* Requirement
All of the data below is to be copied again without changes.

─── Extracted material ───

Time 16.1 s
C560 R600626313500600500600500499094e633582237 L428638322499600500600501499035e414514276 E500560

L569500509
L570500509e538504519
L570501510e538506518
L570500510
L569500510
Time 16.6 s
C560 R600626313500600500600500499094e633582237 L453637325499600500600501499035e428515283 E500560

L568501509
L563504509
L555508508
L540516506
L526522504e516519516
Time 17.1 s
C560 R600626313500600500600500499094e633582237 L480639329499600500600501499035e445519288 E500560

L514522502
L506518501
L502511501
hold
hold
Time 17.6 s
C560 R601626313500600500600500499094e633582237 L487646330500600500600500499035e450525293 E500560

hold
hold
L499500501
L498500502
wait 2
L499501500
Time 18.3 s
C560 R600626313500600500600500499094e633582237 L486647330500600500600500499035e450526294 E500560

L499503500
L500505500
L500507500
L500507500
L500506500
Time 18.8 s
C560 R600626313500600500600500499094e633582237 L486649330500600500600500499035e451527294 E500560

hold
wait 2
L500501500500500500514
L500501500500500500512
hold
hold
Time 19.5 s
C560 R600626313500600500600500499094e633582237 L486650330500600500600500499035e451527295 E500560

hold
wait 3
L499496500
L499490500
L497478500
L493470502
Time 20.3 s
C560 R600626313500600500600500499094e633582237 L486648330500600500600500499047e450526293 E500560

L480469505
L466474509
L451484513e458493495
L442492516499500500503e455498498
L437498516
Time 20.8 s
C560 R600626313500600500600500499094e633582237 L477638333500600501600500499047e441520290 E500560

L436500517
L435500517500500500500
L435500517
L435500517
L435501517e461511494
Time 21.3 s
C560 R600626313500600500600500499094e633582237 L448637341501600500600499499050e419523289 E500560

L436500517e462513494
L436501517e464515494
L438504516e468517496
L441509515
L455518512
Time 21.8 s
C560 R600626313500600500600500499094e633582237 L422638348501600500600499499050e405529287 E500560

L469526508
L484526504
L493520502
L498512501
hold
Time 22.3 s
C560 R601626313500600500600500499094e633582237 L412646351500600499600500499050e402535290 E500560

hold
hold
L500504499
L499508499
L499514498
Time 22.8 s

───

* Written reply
Time 16.1 s
C560 R600626313500600500600500499094e633582237 L428638322499600500600501499035e414514276 E500560

L569500509
L570500509e538504519
L570501510e538506518
L570500510
L569500510
Time 16.6 s
C560 R600626313500600500600500499094e633582237 L453637325499600500600501499035e428515283 E500560

L568501509
L563504509
L555508508
L540516506
L526522504e516519516
Time 17.1 s
C560 R600626313500600500600500499094e633582237 L480639329499600500600501499035e445519288 E500560

L514522502
L506518501
L502511501
hold
hold
Time 17.6 s
C560 R601626313500600500600500499094e633582237 L487646330500600500600500499035e450525293 E500560

hold
hold
L499500501
L498500502
wait 2
L499501500
Time 18.3 s
C560 R600626313500600500600500499094e633582237 L486647330500600500600500499035e450526294 E500560

L499503500
L500505500
L500507500
L500507500
L500506500
Time 18.8 s
C560 R600626313500600500600500499094e633582237 L486649330500600500600500499035e451527294 E500560

hold
wait 2
L500501500500500500514
L500501500500500500512
hold
hold
Time 19.5 s
C560 R600626313500600500600500499094e633582237 L486650330500600500600500499035e451527295 E500560

hold
wait 3
L499496500
L499490500
L497478500
L493470502
Time 20.3 s
C560 R600626313500600500600500499094e633582237 L486648330500600500600500499047e450526293 E500560

L480469505
L466474509
L451484513e458493495
L442492516499500500503e455498498
L437498516
Time 20.8 s
C560 R600626313500600500600500499094e633582237 L477638333500600501600500499047e441520290 E500560

L436500517
L435500517500500500500
L435500517
L435500517
L435501517e461511494
Time 21.3 s
C560 R600626313500600500600500499094e633582237 L448637341501600500600499499050e419523289 E500560

L436500517e462513494
L436501517e464515494
L438504516e468517496
L441509515
L455518512
Time 21.8 s
C560 R600626313500600500600500499094e633582237 L422638348501600500600499499050e405529287 E500560

L469526508
L484526504
L493520502
L498512501
hold
Time 22.3 s
C560 R601626313500600500600500499094e633582237 L412646351500600499600500499050e402535290 E500560

hold
hold
L500504499
L499508499
L499514498
Time 22.8 s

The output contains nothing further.